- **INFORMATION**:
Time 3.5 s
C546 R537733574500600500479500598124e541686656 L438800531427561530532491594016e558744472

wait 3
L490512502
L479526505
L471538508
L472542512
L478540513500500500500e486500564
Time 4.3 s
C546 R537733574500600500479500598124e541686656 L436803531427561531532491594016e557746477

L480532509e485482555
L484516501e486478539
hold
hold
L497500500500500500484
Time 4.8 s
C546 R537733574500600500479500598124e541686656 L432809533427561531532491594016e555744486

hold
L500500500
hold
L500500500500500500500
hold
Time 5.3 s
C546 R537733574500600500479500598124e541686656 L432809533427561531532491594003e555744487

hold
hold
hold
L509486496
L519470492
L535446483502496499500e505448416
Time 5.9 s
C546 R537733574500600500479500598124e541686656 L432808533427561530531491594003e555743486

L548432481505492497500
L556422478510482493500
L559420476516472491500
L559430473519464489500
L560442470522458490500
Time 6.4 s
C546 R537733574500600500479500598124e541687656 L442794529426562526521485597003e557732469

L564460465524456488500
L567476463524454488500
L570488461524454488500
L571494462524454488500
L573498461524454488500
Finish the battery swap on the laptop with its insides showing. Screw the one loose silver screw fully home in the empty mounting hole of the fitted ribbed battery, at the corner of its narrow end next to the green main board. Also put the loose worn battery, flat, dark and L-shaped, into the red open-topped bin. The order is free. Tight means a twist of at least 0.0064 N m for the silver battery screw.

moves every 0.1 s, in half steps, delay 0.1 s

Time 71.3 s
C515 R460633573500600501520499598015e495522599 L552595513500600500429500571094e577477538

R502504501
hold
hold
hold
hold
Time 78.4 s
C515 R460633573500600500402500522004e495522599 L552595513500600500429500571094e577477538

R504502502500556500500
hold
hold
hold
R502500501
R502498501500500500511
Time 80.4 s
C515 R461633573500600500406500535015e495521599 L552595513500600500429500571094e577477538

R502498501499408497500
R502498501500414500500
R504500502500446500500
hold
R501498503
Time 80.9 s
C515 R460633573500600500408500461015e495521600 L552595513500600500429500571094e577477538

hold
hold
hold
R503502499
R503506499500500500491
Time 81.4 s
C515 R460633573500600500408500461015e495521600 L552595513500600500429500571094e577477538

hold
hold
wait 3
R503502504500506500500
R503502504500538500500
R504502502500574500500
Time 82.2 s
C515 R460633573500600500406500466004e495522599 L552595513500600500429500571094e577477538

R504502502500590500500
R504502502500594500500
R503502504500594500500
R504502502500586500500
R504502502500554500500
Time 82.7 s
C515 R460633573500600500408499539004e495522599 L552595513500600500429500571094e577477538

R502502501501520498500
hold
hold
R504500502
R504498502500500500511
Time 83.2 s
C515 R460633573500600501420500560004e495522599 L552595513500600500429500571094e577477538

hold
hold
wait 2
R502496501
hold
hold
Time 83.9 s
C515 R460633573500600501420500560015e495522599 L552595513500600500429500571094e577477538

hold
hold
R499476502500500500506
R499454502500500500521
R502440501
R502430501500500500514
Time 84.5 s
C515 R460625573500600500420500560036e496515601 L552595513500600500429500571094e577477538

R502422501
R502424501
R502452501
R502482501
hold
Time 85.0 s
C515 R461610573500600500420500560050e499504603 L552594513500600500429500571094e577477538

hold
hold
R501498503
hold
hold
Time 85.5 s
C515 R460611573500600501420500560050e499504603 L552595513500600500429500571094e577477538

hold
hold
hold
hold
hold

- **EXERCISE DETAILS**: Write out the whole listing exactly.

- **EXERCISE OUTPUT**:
Time 3.5 s
C546 R537733574500600500479500598124e541686656 L438800531427561530532491594016e558744472

wait 3
L490512502
L479526505
L471538508
L472542512
L478540513500500500500e486500564
Time 4.3 s
C546 R537733574500600500479500598124e541686656 L436803531427561531532491594016e557746477

L480532509e485482555
L484516501e486478539
hold
hold
L497500500500500500484
Time 4.8 s
C546 R537733574500600500479500598124e541686656 L432809533427561531532491594016e555744486

hold
L500500500
hold
L500500500500500500500
hold
Time 5.3 s
C546 R537733574500600500479500598124e541686656 L432809533427561531532491594003e555744487

hold
hold
hold
L509486496
L519470492
L535446483502496499500e505448416
Time 5.9 s
C546 R537733574500600500479500598124e541686656 L432808533427561530531491594003e555743486

L548432481505492497500
L556422478510482493500
L559420476516472491500
L559430473519464489500
L560442470522458490500
Time 6.4 s
C546 R537733574500600500479500598124e541687656 L442794529426562526521485597003e557732469

L564460465524456488500
L567476463524454488500
L570488461524454488500
L571494462524454488500
L573498461524454488500
Finish the battery swap on the laptop with its insides showing. Screw the one loose silver screw fully home in the empty mounting hole of the fitted ribbed battery, at the corner of its narrow end next to the green main board. Also put the loose worn battery, flat, dark and L-shaped, into the red open-topped bin. The order is free. Tight means a twist of at least 0.0064 N m for the silver battery screw.

moves every 0.1 s, in half steps, delay 0.1 s

Time 71.3 s
C515 R460633573500600501520499598015e495522599 L552595513500600500429500571094e577477538

R502504501
hold
hold
hold
hold
Time 78.4 s
C515 R460633573500600500402500522004e495522599 L552595513500600500429500571094e577477538

R504502502500556500500
hold
hold
hold
R502500501
R502498501500500500511
Time 80.4 s
C515 R461633573500600500406500535015e495521599 L552595513500600500429500571094e577477538

R502498501499408497500
R502498501500414500500
R504500502500446500500
hold
R501498503
Time 80.9 s
C515 R460633573500600500408500461015e495521600 L552595513500600500429500571094e577477538

hold
hold
hold
R503502499
R503506499500500500491
Time 81.4 s
C515 R460633573500600500408500461015e495521600 L552595513500600500429500571094e577477538

hold
hold
wait 3
R503502504500506500500
R503502504500538500500
R504502502500574500500
Time 82.2 s
C515 R460633573500600500406500466004e495522599 L552595513500600500429500571094e577477538

R504502502500590500500
R504502502500594500500
R503502504500594500500
R504502502500586500500
R504502502500554500500
Time 82.7 s
C515 R460633573500600500408499539004e495522599 L552595513500600500429500571094e577477538

R502502501501520498500
hold
hold
R504500502
R504498502500500500511
Time 83.2 s
C515 R460633573500600501420500560004e495522599 L552595513500600500429500571094e577477538

hold
hold
wait 2
R502496501
hold
hold
Time 83.9 s
C515 R460633573500600501420500560015e495522599 L552595513500600500429500571094e577477538

hold
hold
R499476502500500500506
R499454502500500500521
R502440501
R502430501500500500514
Time 84.5 s
C515 R460625573500600500420500560036e496515601 L552595513500600500429500571094e577477538

R502422501
R502424501
R502452501
R502482501
hold
Time 85.0 s
C515 R461610573500600500420500560050e499504603 L552594513500600500429500571094e577477538

hold
hold
R501498503
hold
hold
Time 85.5 s
C515 R460611573500600501420500560050e499504603 L552595513500600500429500571094e577477538

hold
hold
hold
hold
hold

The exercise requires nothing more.